The parkway, which has for years been known as Carpentier Parkway, has been renamed the Harbaugh Seaside Parkway. The Harbaugh family foundation pledged $110,000 over four years to the newly formed Cardiff-by-the-Sea Foundation, which will oversee the beautification efforts along the parkway.

“The grant from the Harbaugh Foundation will now speed up those improvements,” said Ryan Childs, Cardiff Foundation president. “We look forward to collaborating with the community on park cultivation and memorializing the history and people who have had a hand in what the park is today.”

Cardiff 101, which has maintained the parkway — which owned by North County Transit District — since the 1960s, approved the naming request, which came from the newly formed foundation.

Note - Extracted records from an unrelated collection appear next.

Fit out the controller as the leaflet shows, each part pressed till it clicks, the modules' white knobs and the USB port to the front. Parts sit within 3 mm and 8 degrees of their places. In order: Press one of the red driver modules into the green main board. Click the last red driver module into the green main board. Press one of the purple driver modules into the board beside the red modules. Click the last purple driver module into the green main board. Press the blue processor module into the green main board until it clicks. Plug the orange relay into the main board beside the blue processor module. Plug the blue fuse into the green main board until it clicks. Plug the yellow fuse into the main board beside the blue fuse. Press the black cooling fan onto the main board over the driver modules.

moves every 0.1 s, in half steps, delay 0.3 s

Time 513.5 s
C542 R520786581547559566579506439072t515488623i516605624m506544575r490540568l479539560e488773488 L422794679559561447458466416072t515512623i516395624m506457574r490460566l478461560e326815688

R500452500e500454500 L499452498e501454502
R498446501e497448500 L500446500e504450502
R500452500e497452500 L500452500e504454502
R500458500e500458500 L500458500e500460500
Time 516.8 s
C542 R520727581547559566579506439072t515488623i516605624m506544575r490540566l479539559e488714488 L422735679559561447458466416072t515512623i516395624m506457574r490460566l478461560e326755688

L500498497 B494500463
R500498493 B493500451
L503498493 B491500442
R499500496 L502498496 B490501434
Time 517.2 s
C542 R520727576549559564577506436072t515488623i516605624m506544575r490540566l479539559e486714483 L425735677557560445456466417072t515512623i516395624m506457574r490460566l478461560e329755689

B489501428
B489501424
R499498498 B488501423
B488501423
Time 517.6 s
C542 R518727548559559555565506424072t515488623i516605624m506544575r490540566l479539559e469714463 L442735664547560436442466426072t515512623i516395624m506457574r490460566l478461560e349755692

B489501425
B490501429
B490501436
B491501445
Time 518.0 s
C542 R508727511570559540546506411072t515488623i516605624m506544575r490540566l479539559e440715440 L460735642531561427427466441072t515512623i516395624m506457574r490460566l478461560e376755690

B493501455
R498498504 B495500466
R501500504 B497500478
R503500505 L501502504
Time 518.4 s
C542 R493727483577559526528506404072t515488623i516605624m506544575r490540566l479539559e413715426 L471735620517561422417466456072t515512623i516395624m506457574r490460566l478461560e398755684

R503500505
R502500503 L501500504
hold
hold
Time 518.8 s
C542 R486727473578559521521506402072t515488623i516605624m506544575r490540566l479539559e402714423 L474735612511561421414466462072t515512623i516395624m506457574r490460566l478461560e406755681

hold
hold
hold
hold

“The park has had a couple of different names over the years, but in agreement with the donation made by the Harbaugh foundation, we named the park in the family’s honor,” said Annika Walden, CEO of Cardiff 101 Main Street Association.

The Harbaugh family foundation has been known in the Cardiff and Solana Beach communities for their philanthropy, including a $1.15 million donation to toward the preservation of Gateway Park in Solana Beach, which was then named George and Betty Harbaugh Seaside Trails.

“We thought that it would be a perfect match for them to be involved with the (Carpentier) project,” Walden said.

The $110,000 donation will go toward maintaining and modernizing the pathway, which has been popular with the locals over the years. Previously, Cardiff 101 partnered with the organizers of the Cardiff Kook Run to raise money for maintenance of the parkway, but the two groups severed ties in an acrimonious separation that wound up in a lawsuit.

That lawsuit, in which Cardiff 101 sued the Kook race organizers for using the statue’s likeness without a licensing agreement from the business organization, was recently settled.

Walden said that the renovated parkway will pay homage to Orville Carpentier, the late Chamber of Commerce president for whom the parkway was renamed in 1997. It will also recognize the contribution of other residents who have helped maintain it over the years, including Linda Lee, a local horticulturist.

The Cardiff-by-the-Sea Foundation was formed last July to provide a funding source for community aesthetic, cultural and environmental               improvements.